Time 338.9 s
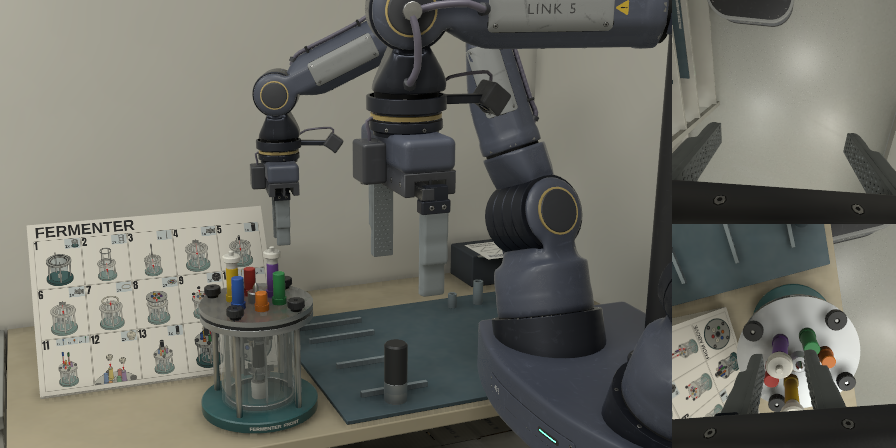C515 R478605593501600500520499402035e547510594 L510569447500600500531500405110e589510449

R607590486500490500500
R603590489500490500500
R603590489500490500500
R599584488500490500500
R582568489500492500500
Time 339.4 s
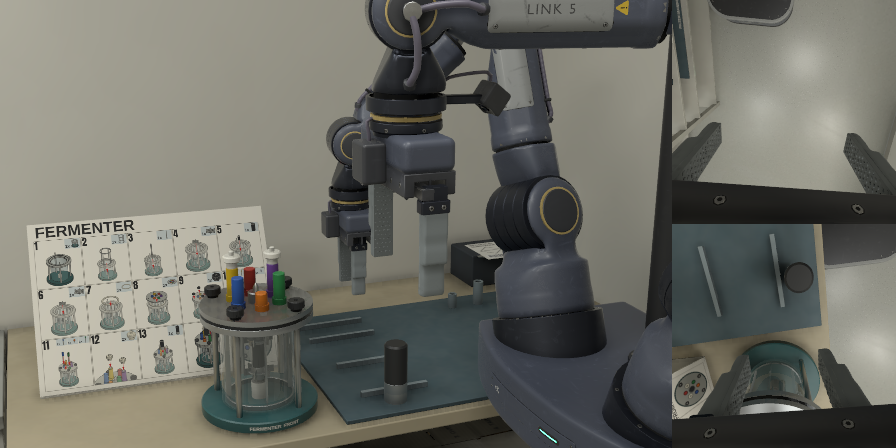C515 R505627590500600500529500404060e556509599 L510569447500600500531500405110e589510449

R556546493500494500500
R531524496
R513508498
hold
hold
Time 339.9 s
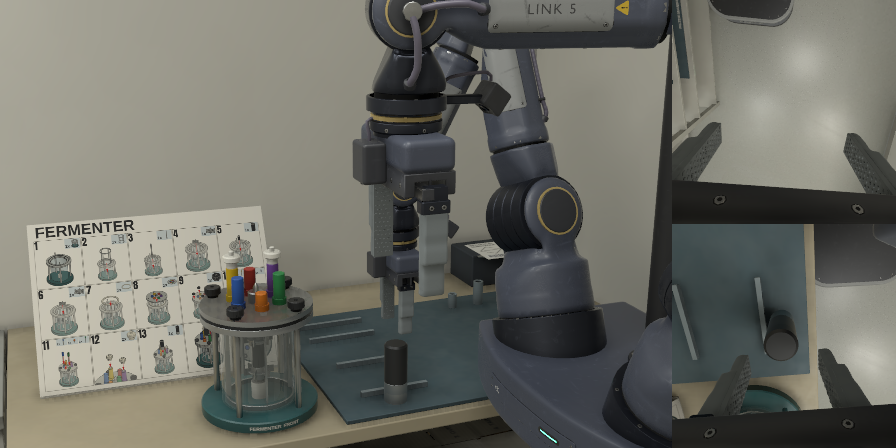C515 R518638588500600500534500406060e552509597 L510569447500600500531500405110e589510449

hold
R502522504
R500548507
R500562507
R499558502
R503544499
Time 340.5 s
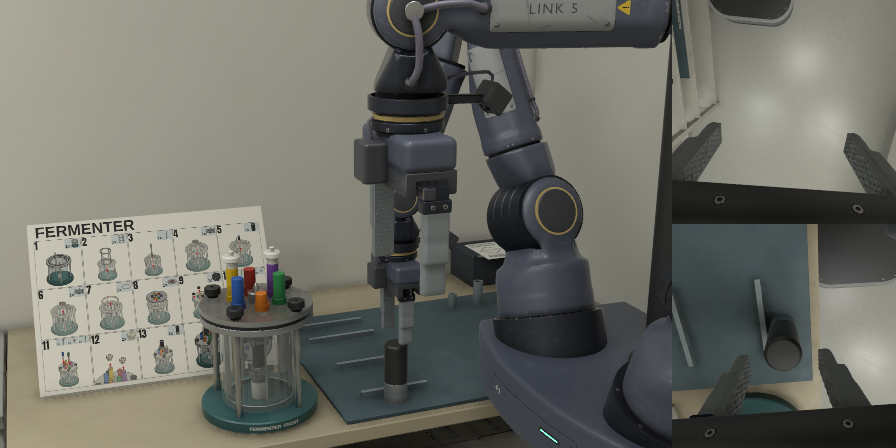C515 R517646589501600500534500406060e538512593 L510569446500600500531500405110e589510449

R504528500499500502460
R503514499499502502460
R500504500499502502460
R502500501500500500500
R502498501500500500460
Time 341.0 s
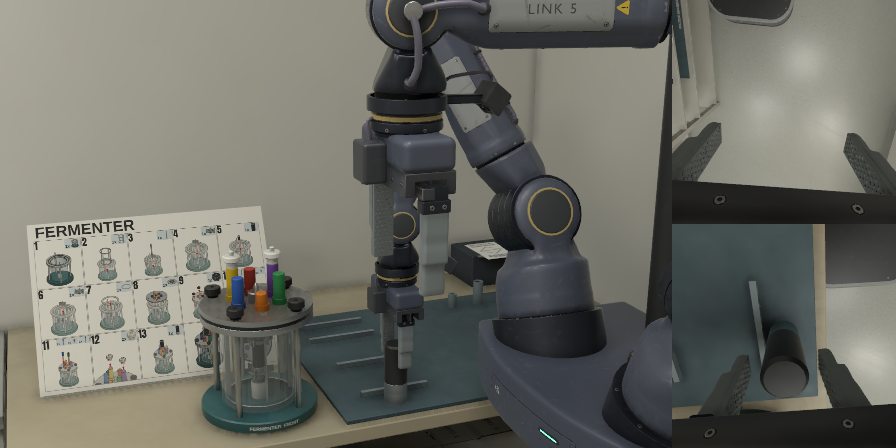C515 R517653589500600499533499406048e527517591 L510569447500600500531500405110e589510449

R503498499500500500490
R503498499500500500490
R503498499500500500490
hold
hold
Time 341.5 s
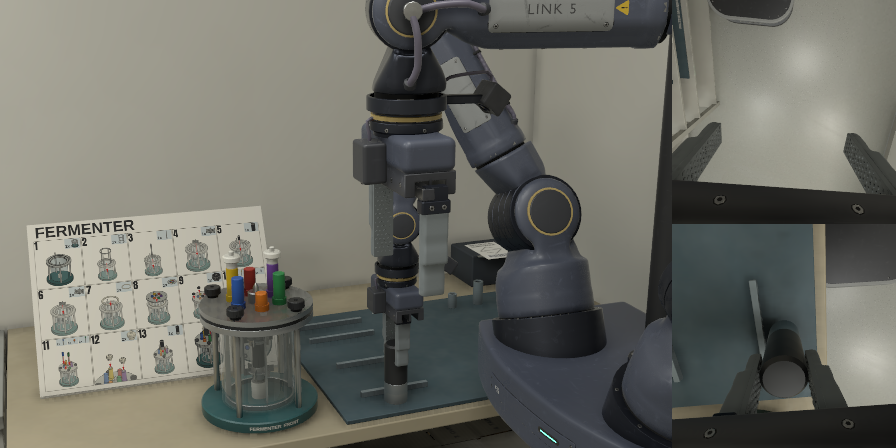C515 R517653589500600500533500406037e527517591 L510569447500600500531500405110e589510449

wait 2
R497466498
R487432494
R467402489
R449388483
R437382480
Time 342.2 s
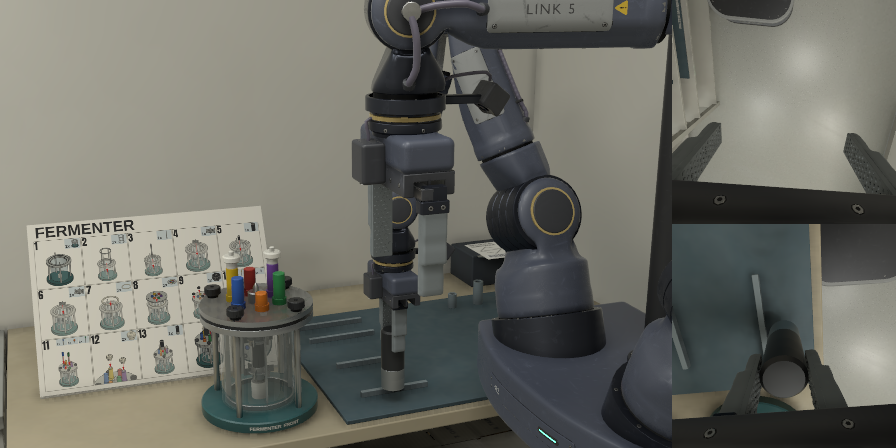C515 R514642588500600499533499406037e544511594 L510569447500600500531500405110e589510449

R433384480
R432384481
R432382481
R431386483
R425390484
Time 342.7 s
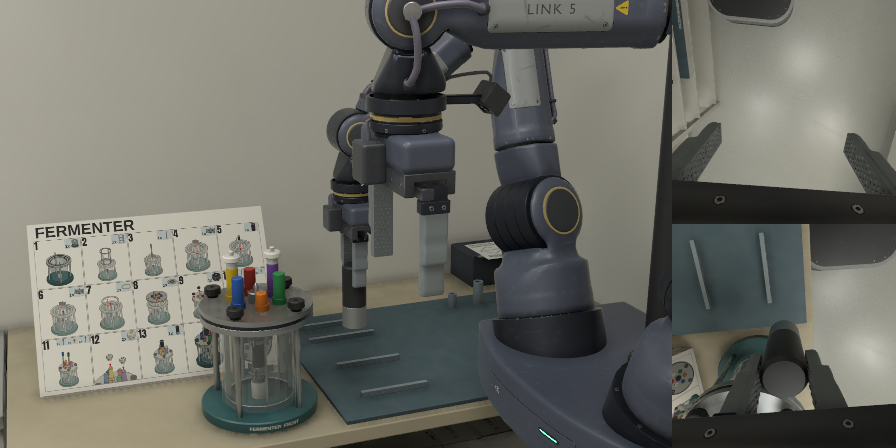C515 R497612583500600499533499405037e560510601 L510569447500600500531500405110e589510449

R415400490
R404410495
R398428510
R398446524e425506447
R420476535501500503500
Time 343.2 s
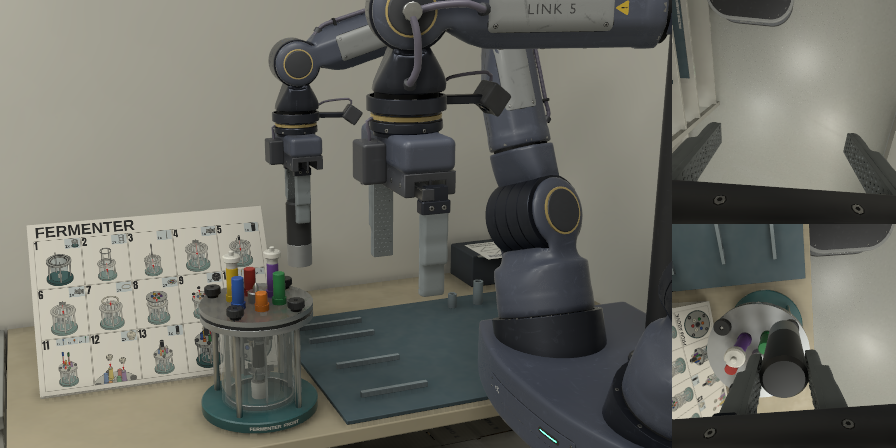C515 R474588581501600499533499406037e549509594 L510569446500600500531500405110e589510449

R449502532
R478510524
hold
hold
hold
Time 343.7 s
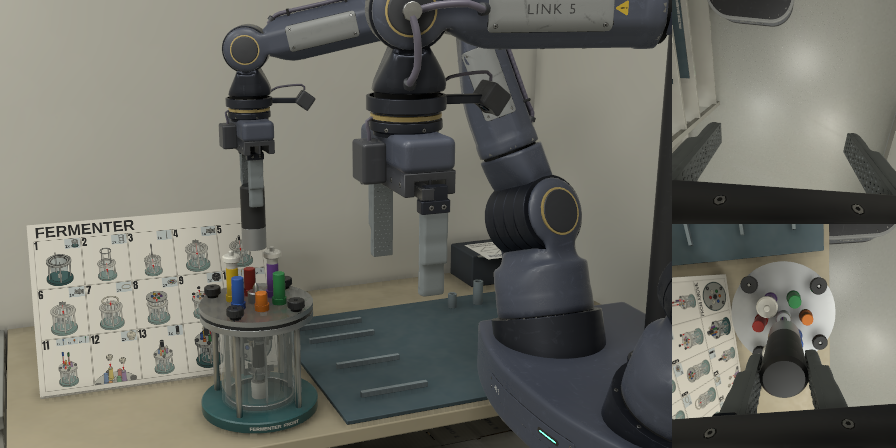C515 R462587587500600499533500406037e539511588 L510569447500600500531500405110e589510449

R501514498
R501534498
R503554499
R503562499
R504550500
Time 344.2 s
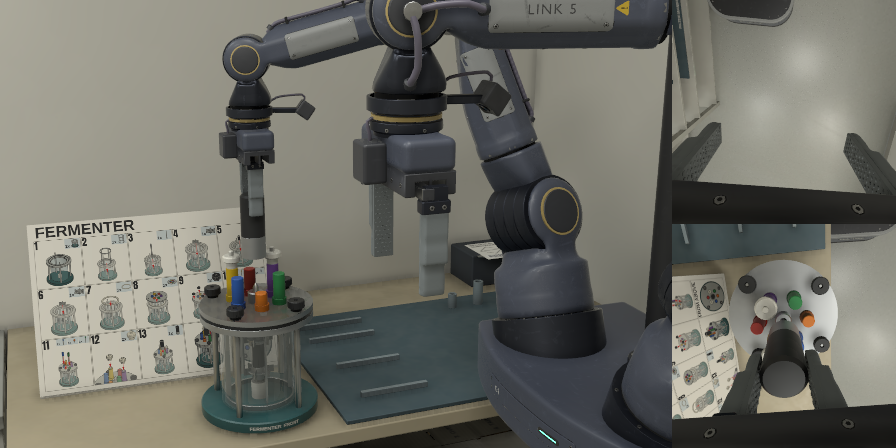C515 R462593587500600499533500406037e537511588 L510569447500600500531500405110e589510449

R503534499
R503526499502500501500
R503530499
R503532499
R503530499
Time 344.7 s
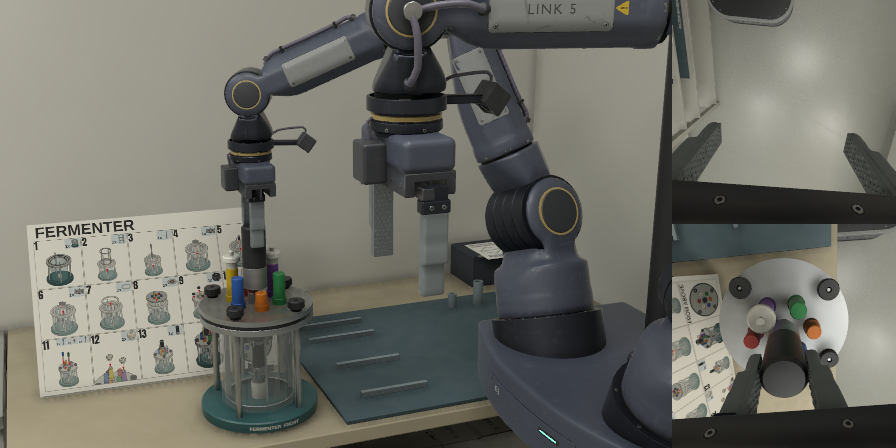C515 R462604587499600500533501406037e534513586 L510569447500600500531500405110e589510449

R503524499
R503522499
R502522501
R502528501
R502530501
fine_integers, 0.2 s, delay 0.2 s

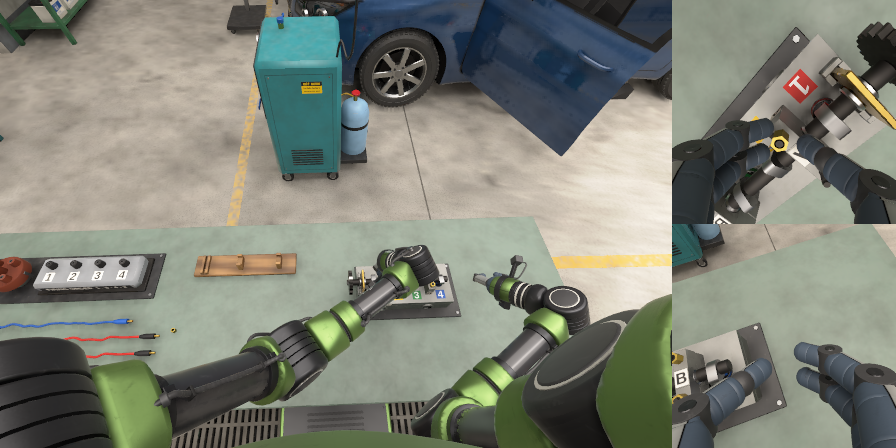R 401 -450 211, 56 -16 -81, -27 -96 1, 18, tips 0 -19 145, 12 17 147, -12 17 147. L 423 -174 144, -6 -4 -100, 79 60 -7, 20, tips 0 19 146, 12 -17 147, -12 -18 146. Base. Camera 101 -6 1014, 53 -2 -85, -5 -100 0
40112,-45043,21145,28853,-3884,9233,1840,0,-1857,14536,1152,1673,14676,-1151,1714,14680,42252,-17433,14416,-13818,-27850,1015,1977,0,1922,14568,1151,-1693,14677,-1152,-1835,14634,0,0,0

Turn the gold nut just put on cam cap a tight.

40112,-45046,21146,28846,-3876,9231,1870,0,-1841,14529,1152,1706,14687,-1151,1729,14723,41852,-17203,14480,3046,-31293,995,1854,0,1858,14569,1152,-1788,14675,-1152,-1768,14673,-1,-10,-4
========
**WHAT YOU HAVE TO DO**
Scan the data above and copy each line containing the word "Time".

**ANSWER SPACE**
Time 338.9 s
Time 339.4 s
Time 339.9 s
Time 340.5 s
Time 341.0 s
Time 341.5 s
Time 342.2 s
Time 342.7 s
Time 343.2 s
Time 343.7 s
Time 344.2 s
Time 344.7 s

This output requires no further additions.